Yesterday I had my 7 mo prenatal visit. I'm now in my third trimester which means its all down hill from here. I talked with my nurse practitioner about counting kicks and tracking contractions. I also filled out my birth plan which was super easier filling out the second time around. It just blows my mind to think about all of this because that means I'm just "that" much closer to having my little girl here! I'm excited to see what she looks like..I'm excited to see Ryan with her for the first time and over the moon excited to see my TWO children interact with each other. I'm in semi disbelief that I will soon have another child other than my son to call me "mom." I'm not worried about anything other than going in to labor naturally. With my son, I was 10 days late and had to be induced. I guess I just keep playing in my mind that I'll be out at the store while on maternity leave with Nicolas and my water will break (like you see in the movies) weird to compare knowing this is my second pregnancy and how I know "it" is NOTHING like what Hollywood portrays.
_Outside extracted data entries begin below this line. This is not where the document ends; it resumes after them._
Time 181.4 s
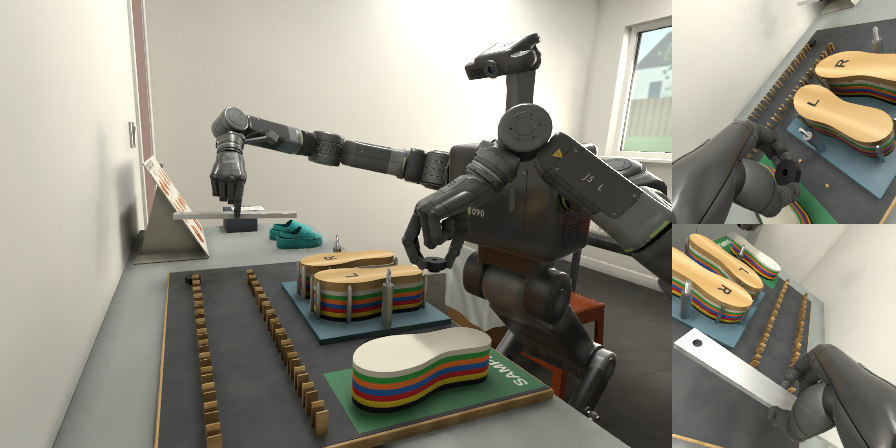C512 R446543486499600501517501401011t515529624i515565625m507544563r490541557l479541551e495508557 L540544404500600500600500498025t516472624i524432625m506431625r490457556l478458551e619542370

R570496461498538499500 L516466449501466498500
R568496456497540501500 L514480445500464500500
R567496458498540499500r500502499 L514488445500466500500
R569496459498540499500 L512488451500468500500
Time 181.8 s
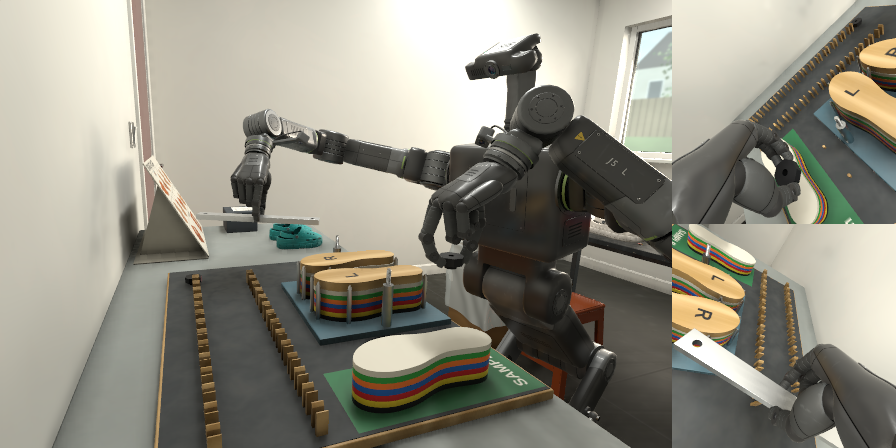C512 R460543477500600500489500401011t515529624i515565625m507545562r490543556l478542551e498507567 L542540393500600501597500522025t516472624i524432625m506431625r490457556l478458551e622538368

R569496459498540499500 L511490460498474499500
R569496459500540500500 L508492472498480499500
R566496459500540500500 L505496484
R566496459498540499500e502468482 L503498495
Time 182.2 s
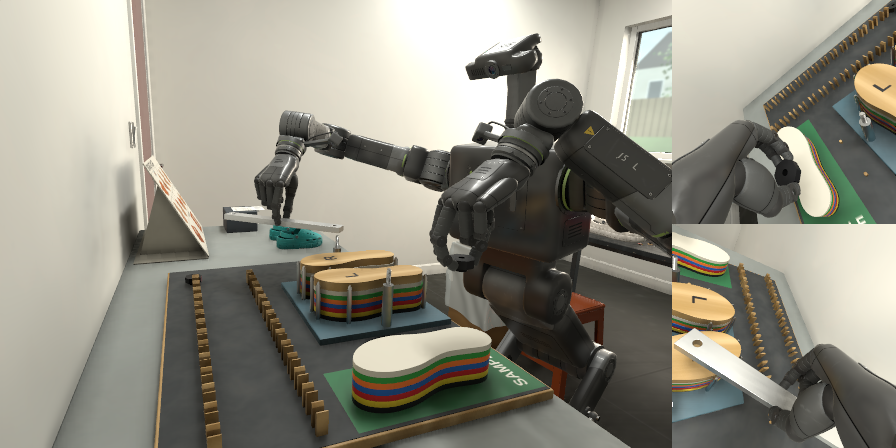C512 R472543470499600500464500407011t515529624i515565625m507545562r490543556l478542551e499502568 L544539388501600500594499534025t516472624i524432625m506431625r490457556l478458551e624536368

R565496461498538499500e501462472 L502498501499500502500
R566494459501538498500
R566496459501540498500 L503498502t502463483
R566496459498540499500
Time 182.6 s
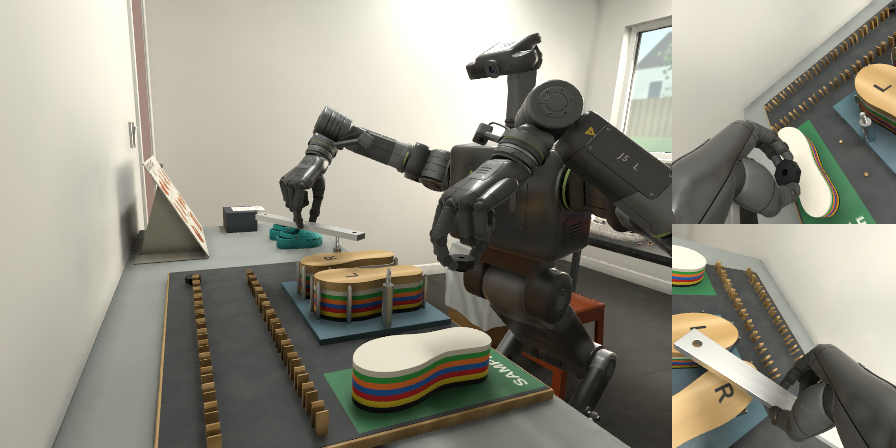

In all reality, I think I'm getting anxious to see my little girl and hold her and smell her...(i told Ryan the other night that I honestly cannot wait to smell her) I think that's something only moms can really understand because the look he gave me was anything but understanding. All I know is that soon I will experience falling in love all over again when I see my daughter's face. It's truley surreal that I am on this journey of motherhood. A few years ago I knew I wanted to be a momma but never would I imagine where I am today. Feeling so grateful for how our family is continuing to grow. Although I want to live in the moment as much as possible I can't help but look forward to all the great things that we have in store for us.
Good luck with everything! What an exciting time for you :)
ReplyDeleteMegan @ Storybook Love Affair
Look at how cute you are!!! I can't wait to see pictures of your new little one! Hang in there, Momma!